Some of the most heart-pulse racing moments you can have in a war history story that needs to be told.
29 March 2017 | by CineMuseFilmsSee all my reviews

In matters of war, no nation is free of guilt. Regardless of whether they are produced by victorious or vanquished countries, the better war films set out facts, acknowledge wrongdoing, express regret, and seek atonement. Many of them put guilt and culpability onto the widescreen so that current and future generations may learn from the past. This is the psychological space in which we find the extraordinary Danish-German war film Land of Mine (2016).

It is 1945 and the war is over, but the beautiful Danish coastline has two million deadly mines left buried in the sand by the Nazi occupation. Danish Sergeant Carl Rasmussen (Roland Møller) is assigned a squad of fourteen German prisoners of war who must clear a beach that contains 45,000 active mines. The Sergeant's treatment of the teenage boys is initially brutal: they live and work in terrible conditions, are practically starved and constantly reminded that everyone in Denmark hates them and nobody cares if they live or die. Their task is to crawl along the beach by hand, poking a stick in the sand to locate mines, then defuse them before they explode. Inevitably, many failed.
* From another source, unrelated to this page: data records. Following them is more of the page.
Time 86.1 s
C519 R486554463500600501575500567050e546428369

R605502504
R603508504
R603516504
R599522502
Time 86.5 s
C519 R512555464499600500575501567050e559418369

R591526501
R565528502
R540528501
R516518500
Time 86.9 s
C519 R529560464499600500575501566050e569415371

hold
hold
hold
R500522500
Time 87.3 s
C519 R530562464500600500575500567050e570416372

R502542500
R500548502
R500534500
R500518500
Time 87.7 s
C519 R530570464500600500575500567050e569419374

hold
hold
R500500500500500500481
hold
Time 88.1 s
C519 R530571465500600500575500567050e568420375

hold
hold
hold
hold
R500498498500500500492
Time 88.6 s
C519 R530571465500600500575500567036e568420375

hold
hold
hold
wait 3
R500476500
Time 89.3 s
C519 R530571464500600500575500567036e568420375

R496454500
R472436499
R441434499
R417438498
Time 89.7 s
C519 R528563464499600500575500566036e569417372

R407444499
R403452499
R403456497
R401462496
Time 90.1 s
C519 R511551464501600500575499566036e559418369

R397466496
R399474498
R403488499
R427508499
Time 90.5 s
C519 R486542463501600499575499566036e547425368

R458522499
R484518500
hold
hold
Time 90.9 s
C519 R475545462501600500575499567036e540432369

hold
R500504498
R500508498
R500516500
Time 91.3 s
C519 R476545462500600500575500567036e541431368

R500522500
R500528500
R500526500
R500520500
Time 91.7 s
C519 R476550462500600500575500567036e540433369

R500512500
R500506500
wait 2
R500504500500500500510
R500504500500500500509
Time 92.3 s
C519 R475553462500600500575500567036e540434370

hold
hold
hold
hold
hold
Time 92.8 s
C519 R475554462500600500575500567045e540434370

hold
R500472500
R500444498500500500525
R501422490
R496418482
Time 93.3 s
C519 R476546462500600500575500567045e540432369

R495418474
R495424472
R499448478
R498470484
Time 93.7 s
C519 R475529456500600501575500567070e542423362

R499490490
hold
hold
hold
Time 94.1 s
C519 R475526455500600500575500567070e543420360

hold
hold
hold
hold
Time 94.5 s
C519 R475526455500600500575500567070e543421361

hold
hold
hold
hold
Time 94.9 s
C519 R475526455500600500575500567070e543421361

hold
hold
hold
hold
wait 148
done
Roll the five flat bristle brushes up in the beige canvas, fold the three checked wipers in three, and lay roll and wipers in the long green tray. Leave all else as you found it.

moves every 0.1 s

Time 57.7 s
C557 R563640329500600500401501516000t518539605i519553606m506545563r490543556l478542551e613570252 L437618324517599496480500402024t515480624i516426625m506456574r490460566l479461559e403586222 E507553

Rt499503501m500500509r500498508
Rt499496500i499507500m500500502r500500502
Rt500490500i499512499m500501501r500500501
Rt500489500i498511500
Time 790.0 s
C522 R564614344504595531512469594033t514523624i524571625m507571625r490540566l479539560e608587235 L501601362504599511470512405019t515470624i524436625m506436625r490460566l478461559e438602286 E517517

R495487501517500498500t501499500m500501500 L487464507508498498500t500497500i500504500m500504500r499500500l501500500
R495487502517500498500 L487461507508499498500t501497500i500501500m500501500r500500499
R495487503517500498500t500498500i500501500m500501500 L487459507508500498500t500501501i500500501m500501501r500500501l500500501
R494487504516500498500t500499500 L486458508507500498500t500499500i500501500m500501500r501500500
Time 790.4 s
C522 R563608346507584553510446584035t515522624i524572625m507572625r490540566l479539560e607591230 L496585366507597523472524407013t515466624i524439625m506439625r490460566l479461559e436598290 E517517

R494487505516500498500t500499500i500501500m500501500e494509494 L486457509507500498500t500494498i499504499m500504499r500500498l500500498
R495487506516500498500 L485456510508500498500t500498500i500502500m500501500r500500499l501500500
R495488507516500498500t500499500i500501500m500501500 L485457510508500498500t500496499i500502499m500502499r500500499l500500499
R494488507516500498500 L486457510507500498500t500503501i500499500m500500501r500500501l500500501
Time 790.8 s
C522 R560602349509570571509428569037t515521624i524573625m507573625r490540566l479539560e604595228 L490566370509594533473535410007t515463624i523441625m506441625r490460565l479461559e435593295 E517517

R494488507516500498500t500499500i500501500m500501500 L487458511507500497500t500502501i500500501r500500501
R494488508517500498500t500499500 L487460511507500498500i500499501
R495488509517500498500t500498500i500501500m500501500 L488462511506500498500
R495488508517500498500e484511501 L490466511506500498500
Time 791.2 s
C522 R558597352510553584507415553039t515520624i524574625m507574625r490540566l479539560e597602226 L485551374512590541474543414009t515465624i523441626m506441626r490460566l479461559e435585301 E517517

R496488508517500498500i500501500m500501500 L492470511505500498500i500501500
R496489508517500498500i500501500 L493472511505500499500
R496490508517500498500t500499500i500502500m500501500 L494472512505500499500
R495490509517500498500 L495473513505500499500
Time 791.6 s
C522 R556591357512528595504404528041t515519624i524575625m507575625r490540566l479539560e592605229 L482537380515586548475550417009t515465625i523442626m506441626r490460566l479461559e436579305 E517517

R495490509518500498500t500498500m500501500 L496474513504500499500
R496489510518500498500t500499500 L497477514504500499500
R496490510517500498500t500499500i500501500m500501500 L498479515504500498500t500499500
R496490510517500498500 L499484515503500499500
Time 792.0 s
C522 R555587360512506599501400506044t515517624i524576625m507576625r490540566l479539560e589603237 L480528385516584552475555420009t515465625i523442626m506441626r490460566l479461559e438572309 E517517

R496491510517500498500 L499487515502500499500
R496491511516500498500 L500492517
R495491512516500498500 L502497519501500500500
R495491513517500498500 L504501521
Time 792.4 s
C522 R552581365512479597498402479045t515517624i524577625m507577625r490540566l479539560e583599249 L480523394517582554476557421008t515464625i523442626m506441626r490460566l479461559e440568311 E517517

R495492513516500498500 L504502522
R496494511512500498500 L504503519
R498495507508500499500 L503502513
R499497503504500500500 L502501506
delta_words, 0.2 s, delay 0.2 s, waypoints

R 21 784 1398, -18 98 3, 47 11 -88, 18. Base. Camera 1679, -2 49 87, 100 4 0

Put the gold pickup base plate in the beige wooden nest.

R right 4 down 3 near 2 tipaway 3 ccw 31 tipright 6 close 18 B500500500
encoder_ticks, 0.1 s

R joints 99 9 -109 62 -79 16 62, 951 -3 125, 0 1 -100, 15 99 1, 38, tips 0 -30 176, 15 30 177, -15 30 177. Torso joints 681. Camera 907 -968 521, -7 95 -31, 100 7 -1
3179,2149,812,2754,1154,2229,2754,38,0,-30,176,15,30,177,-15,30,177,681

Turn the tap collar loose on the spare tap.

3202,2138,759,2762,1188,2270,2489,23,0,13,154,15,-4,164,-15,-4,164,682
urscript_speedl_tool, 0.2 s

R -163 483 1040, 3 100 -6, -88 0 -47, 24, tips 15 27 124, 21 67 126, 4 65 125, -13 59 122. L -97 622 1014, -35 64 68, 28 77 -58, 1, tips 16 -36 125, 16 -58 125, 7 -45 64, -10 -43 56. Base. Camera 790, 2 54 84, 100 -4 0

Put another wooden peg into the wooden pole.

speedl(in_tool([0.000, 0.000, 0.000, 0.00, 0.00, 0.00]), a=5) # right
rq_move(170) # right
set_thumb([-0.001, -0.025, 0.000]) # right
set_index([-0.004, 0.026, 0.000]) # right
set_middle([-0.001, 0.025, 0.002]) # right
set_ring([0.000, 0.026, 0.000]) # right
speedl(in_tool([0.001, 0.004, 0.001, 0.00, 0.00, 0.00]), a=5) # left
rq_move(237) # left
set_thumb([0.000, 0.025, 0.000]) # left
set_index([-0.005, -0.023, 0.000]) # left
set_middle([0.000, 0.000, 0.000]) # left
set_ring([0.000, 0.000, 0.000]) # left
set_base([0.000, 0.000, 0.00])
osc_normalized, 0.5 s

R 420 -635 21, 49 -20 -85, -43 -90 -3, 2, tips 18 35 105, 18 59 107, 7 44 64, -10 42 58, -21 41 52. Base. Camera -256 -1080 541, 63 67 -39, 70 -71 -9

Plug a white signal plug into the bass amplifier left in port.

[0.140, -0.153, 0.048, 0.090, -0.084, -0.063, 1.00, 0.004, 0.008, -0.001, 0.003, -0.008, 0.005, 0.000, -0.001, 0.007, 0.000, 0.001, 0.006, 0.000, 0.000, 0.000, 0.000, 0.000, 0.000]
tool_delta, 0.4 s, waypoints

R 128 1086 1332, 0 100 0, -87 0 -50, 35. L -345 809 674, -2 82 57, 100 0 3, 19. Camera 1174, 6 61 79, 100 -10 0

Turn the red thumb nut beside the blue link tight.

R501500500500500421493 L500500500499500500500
With echoes of Stockholm syndrome, both captor and captives find glimpses of humanity in each other that leads to Rasmussen being suspected by his tormenting superiors of going soft on the Germans. He must walk the fine line between military obedience, personal hatred of Nazis, and his growing compassion and realisation that these are just boys who were conscripted into battle. His characterisation and its transition from hatred to acceptance frames the narrative of this high-tension drama.

Stunningly realistic cinematography with minute attention to detail amplifies the horror of this story. The acting is remarkable from a mostly unknown cast and Rasmussen's performance captures the very essence of moral conflict. The mine-clearing proceeds inch-by-agonising-inch, and the film's plot line inches forward at a similar pace. With camera at sand-level, we see close-up images of teenage warriors with beads of terror trickling down their faces as their sand-covered fingers slowly un-screw a detonator from a mine, knowing that an explosion will tear their body to pieces. These are some of the most heart-pulse racing moments you can experience through film. This is not entertainment nor is it for faint-hearted viewers; several scenes are horrific.

Most war films glorify battle or corner us into cheering one side or the other. This film presents an exquisite conundrum: was it morally acceptable for the Danish military to force German POWs to remove the deadly mines that the Nazi army left behind, knowing that most will die or be maimed? Or should this deadly work have been carried out by Danish soldiers? Was the inhumane treatment of teenage soldiers justifiable, regardless of the brutality of the Nazi occupation of Denmark? In the light of such questions, is this film one of justification or a confessional that seeks atonement? Land of Mine shines a bright light on what has hitherto been a dark secret of Danish history. It is a powerful and important story.